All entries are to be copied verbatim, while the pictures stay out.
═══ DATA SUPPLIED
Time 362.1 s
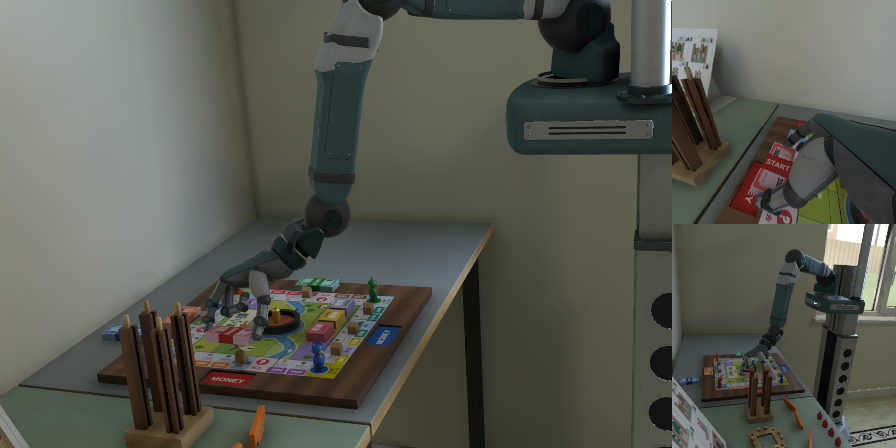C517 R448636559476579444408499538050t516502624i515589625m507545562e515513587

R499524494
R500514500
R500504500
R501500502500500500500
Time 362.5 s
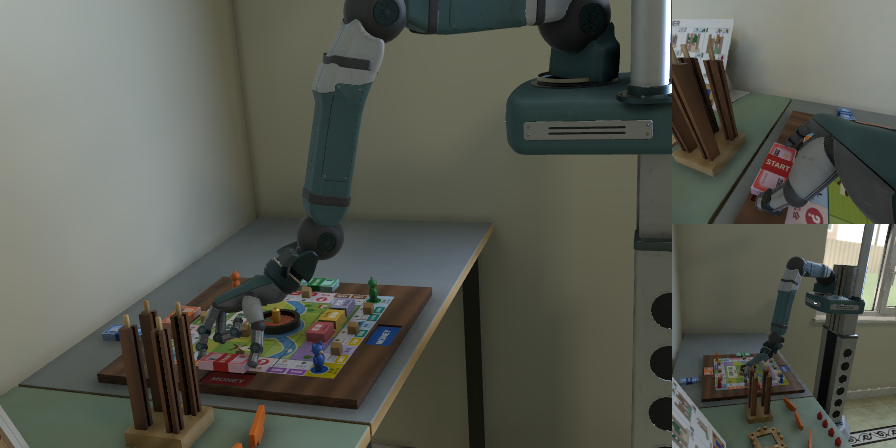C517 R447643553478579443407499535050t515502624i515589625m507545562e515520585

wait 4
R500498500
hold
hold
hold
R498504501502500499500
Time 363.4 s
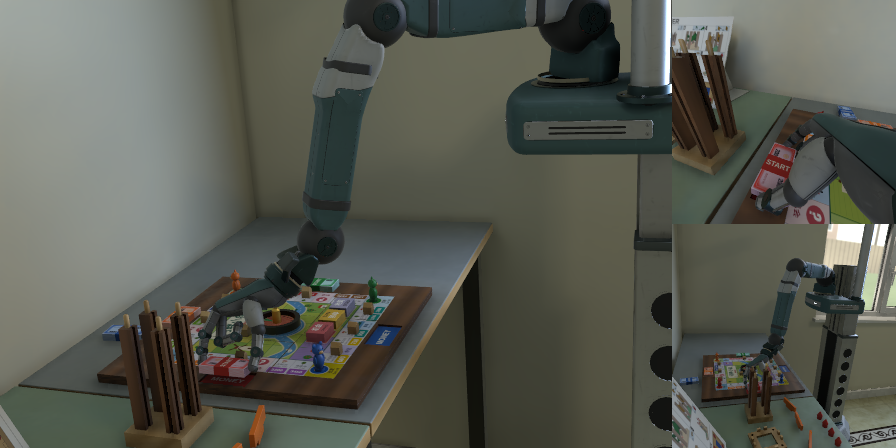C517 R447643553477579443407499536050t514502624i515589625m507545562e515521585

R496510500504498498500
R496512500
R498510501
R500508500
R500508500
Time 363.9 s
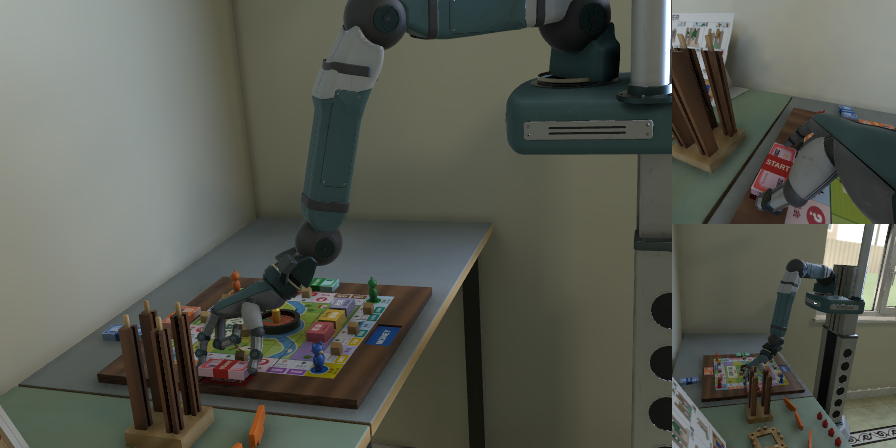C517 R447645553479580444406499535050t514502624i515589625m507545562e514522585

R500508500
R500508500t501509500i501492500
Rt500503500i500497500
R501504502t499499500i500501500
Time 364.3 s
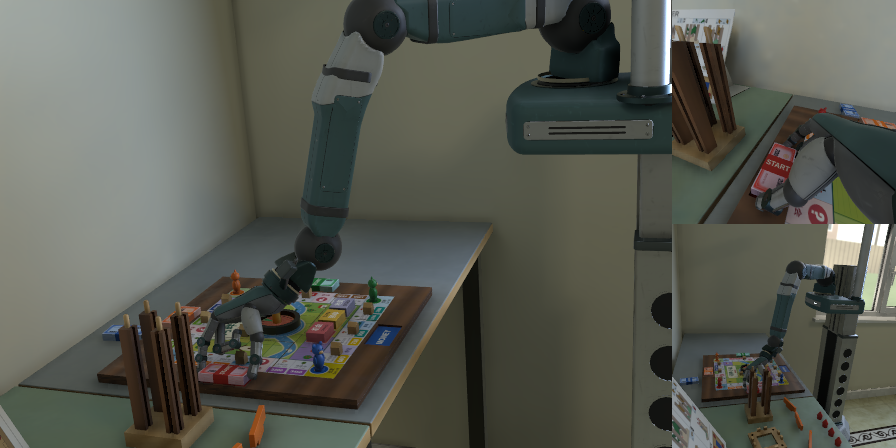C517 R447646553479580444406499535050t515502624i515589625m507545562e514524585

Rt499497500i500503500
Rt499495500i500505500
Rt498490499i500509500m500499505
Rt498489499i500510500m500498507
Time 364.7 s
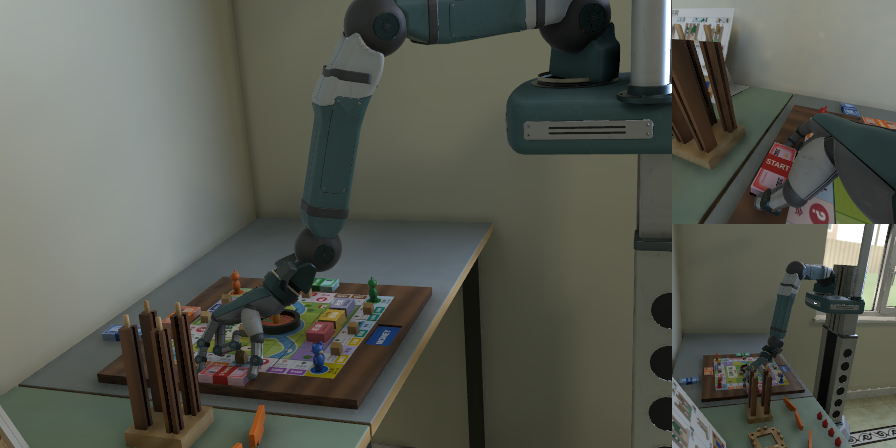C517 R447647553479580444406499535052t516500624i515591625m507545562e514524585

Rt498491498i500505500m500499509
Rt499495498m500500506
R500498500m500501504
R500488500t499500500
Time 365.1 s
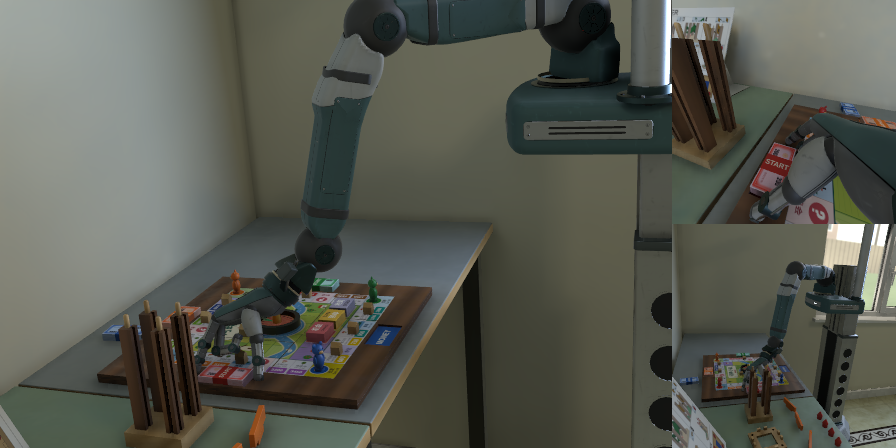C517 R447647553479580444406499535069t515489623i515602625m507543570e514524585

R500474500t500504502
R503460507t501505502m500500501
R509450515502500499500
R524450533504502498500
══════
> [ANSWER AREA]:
Time 362.1 s
C517 R448636559476579444408499538050t516502624i515589625m507545562e515513587

R499524494
R500514500
R500504500
R501500502500500500500
Time 362.5 s
C517 R447643553478579443407499535050t515502624i515589625m507545562e515520585

wait 4
R500498500
hold
hold
hold
R498504501502500499500
Time 363.4 s
C517 R447643553477579443407499536050t514502624i515589625m507545562e515521585

R496510500504498498500
R496512500
R498510501
R500508500
R500508500
Time 363.9 s
C517 R447645553479580444406499535050t514502624i515589625m507545562e514522585

R500508500
R500508500t501509500i501492500
Rt500503500i500497500
R501504502t499499500i500501500
Time 364.3 s
C517 R447646553479580444406499535050t515502624i515589625m507545562e514524585

Rt499497500i500503500
Rt499495500i500505500
Rt498490499i500509500m500499505
Rt498489499i500510500m500498507
Time 364.7 s
C517 R447647553479580444406499535052t516500624i515591625m507545562e514524585

Rt498491498i500505500m500499509
Rt499495498m500500506
R500498500m500501504
R500488500t499500500
Time 365.1 s
C517 R447647553479580444406499535069t515489623i515602625m507543570e514524585

R500474500t500504502
R503460507t501505502m500500501
R509450515502500499500
R524450533504502498500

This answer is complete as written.